Commission des finances, du contrôle budgétaire et des comptes économiques de la nation — Réunion du 27 avril 2021 : 1ère réunion
Plan national pour la reprise et la résilience pnrr — Audition de M. Olivier duSsopt ministre délégué auprès du ministre de l'économie des finances et de la relance chargé des comptes publics

Olivier Dussopt, des finances et de la relance, chargé des comptes publics :

ministre délégué auprès du ministre de l'économie, des finances et de la relance, chargé des comptes publics. - J'ai le plaisir de vous présenter ce soir le PNRR tel qu'il sera transmis à la Commission européenne.

Vous l'avez dit, il a été rendu public conjointement avec le plan allemand, et un certain nombre d'États vont déposer leur plan simultanément - c'est aussi le cas de l'Espagne, de l'Italie et d'autres États - pour marquer leur volonté commune et partagée que le processus de relance au niveau européen puisse avancer aussi rapidement que possible.
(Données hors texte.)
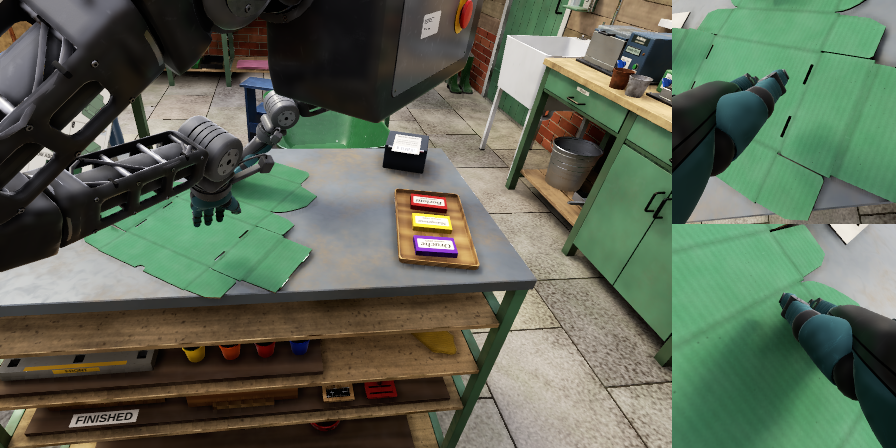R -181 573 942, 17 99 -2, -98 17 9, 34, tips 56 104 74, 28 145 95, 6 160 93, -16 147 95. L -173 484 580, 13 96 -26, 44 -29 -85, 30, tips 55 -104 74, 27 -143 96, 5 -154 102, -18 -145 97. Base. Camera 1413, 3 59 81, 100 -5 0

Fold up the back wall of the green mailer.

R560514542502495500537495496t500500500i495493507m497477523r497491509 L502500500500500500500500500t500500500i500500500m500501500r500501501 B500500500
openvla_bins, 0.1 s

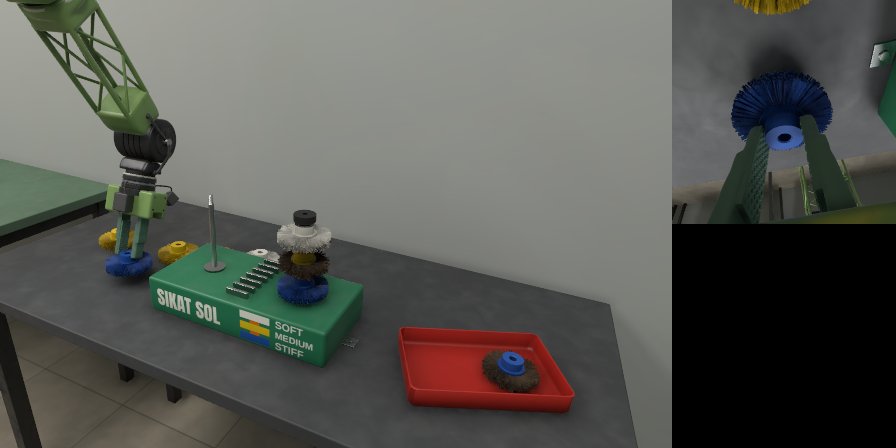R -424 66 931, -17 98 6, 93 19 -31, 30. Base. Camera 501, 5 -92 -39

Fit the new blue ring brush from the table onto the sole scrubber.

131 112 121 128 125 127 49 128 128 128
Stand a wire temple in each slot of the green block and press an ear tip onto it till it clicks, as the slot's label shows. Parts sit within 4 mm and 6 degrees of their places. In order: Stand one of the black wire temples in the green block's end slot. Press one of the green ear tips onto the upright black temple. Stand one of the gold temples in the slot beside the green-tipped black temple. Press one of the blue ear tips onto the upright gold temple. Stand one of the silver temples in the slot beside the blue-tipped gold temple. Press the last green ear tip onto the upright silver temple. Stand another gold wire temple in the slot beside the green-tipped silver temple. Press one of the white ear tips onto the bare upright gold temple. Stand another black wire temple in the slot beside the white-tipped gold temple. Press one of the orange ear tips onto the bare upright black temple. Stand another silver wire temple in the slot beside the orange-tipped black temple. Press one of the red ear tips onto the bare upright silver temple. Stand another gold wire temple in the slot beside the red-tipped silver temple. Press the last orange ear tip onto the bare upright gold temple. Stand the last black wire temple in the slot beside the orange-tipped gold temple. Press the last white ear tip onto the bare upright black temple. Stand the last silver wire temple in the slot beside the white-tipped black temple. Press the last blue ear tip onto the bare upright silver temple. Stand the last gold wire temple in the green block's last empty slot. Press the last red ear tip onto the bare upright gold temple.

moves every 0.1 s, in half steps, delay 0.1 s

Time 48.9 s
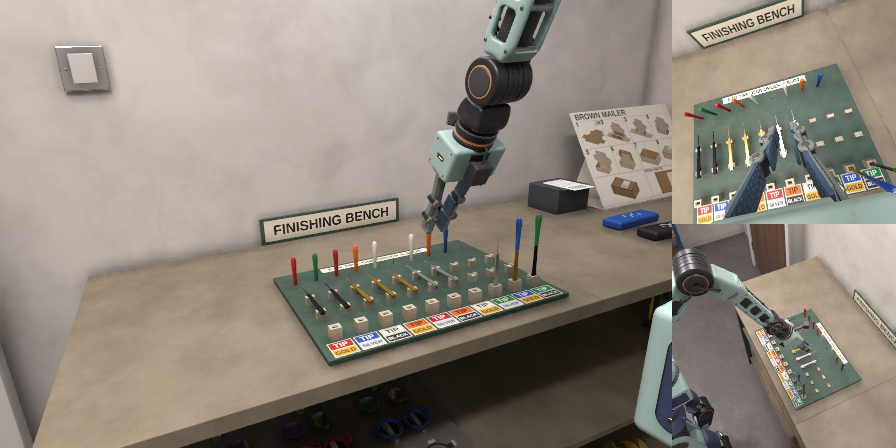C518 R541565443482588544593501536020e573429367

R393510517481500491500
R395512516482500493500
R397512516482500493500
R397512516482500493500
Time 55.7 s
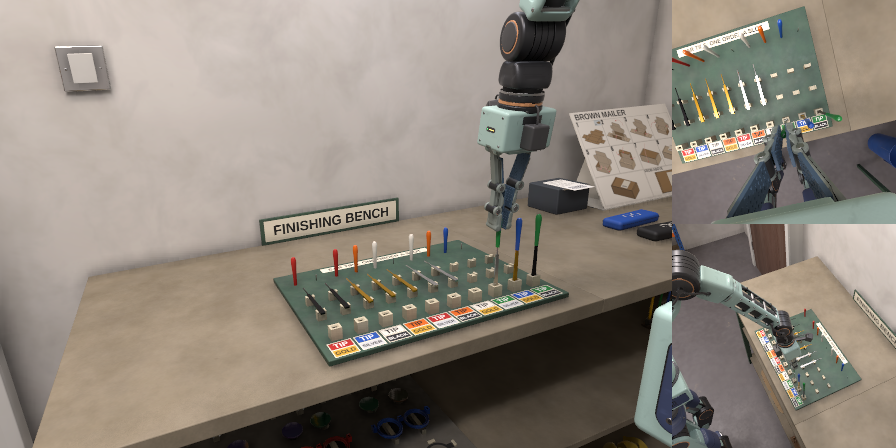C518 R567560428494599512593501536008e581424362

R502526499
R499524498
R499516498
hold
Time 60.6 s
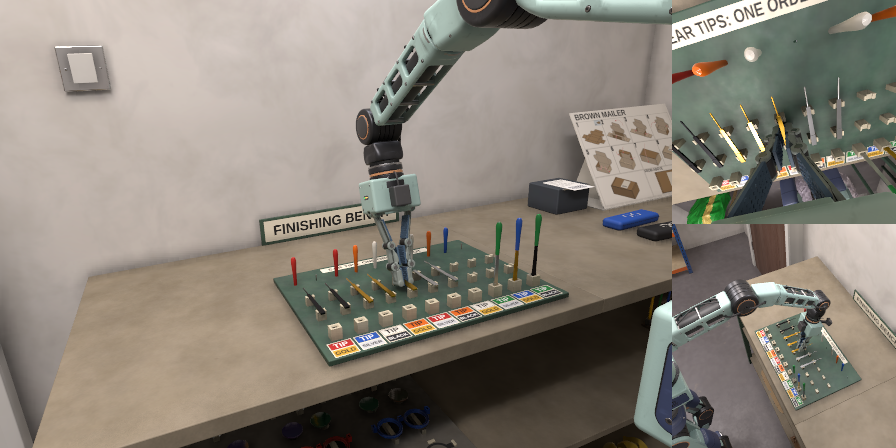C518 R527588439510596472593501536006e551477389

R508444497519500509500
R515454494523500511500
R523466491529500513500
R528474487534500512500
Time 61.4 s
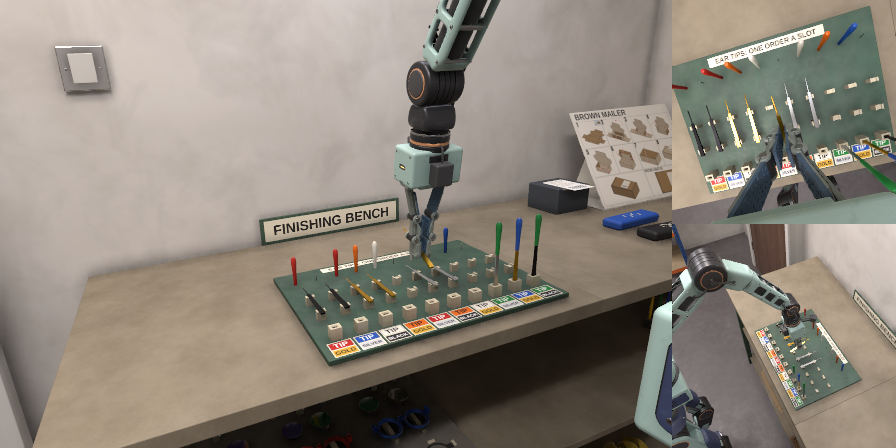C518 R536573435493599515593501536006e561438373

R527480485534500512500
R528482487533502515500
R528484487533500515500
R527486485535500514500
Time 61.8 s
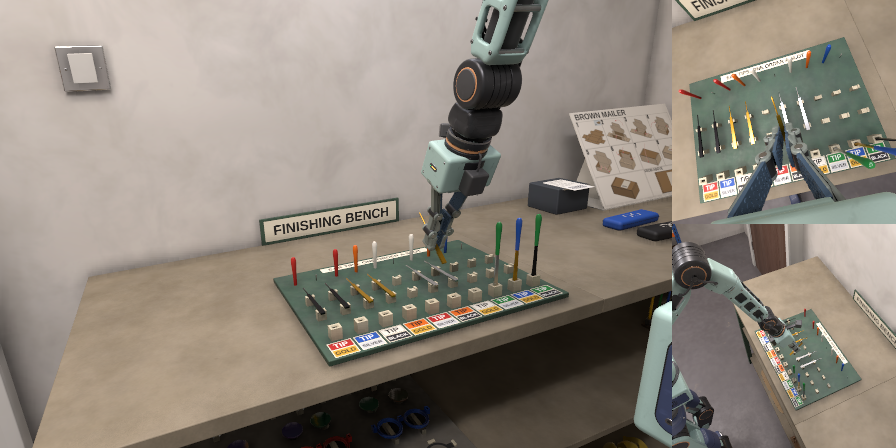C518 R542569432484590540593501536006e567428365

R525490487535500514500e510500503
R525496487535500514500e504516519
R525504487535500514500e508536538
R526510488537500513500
Nous avons deux objectifs.

Le premier, bien évidemment, est de présenter les investissements qui sont engagés dans le cadre du plan de relance français, et dont nous souhaitons qu'ils puissent bénéficier du plan de relance européen. Tous les investissements présentés dans le PNRR font partie de la stratégie France Relance que nous déployons depuis septembre dernier. Nous avons d'ailleurs eu à ce sujet de longs débats lors de l'examen du projet de loi de finances pour 2021.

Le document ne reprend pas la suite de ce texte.